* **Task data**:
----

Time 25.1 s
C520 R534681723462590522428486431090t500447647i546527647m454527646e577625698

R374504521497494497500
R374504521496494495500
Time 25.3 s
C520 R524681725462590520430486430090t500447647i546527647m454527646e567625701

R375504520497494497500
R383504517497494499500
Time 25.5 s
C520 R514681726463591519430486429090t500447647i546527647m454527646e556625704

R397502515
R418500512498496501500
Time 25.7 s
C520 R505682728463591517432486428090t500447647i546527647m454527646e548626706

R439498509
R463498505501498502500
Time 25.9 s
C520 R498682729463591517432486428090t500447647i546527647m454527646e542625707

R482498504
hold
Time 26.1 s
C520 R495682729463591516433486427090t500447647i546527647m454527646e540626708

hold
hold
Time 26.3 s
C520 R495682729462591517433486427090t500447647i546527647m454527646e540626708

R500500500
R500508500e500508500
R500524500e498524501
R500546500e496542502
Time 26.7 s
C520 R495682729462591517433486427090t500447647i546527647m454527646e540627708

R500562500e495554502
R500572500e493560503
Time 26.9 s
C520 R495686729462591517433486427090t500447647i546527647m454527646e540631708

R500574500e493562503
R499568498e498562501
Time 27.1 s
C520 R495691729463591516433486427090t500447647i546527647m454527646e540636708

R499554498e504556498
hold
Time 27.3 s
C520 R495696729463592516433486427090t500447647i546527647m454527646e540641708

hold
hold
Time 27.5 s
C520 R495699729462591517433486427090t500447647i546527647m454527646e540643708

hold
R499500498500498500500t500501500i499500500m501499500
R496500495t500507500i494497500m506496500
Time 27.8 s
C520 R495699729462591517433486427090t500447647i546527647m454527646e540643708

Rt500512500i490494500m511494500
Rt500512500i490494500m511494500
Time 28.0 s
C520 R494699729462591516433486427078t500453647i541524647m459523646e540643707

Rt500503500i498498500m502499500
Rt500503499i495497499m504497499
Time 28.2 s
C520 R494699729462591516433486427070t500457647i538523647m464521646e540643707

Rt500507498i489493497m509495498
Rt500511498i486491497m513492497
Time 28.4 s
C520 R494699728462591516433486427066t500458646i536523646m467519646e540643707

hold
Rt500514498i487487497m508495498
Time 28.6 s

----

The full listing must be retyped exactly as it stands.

Time 25.1 s
C520 R534681723462590522428486431090t500447647i546527647m454527646e577625698

R374504521497494497500
R374504521496494495500
Time 25.3 s
C520 R524681725462590520430486430090t500447647i546527647m454527646e567625701

R375504520497494497500
R383504517497494499500
Time 25.5 s
C520 R514681726463591519430486429090t500447647i546527647m454527646e556625704

R397502515
R418500512498496501500
Time 25.7 s
C520 R505682728463591517432486428090t500447647i546527647m454527646e548626706

R439498509
R463498505501498502500
Time 25.9 s
C520 R498682729463591517432486428090t500447647i546527647m454527646e542625707

R482498504
hold
Time 26.1 s
C520 R495682729463591516433486427090t500447647i546527647m454527646e540626708

hold
hold
Time 26.3 s
C520 R495682729462591517433486427090t500447647i546527647m454527646e540626708

R500500500
R500508500e500508500
R500524500e498524501
R500546500e496542502
Time 26.7 s
C520 R495682729462591517433486427090t500447647i546527647m454527646e540627708

R500562500e495554502
R500572500e493560503
Time 26.9 s
C520 R495686729462591517433486427090t500447647i546527647m454527646e540631708

R500574500e493562503
R499568498e498562501
Time 27.1 s
C520 R495691729463591516433486427090t500447647i546527647m454527646e540636708

R499554498e504556498
hold
Time 27.3 s
C520 R495696729463592516433486427090t500447647i546527647m454527646e540641708

hold
hold
Time 27.5 s
C520 R495699729462591517433486427090t500447647i546527647m454527646e540643708

hold
R499500498500498500500t500501500i499500500m501499500
R496500495t500507500i494497500m506496500
Time 27.8 s
C520 R495699729462591517433486427090t500447647i546527647m454527646e540643708

Rt500512500i490494500m511494500
Rt500512500i490494500m511494500
Time 28.0 s
C520 R494699729462591516433486427078t500453647i541524647m459523646e540643707

Rt500503500i498498500m502499500
Rt500503499i495497499m504497499
Time 28.2 s
C520 R494699729462591516433486427070t500457647i538523647m464521646e540643707

Rt500507498i489493497m509495498
Rt500511498i486491497m513492497
Time 28.4 s
C520 R494699728462591516433486427066t500458646i536523646m467519646e540643707

hold
Rt500514498i487487497m508495498
Time 28.6 s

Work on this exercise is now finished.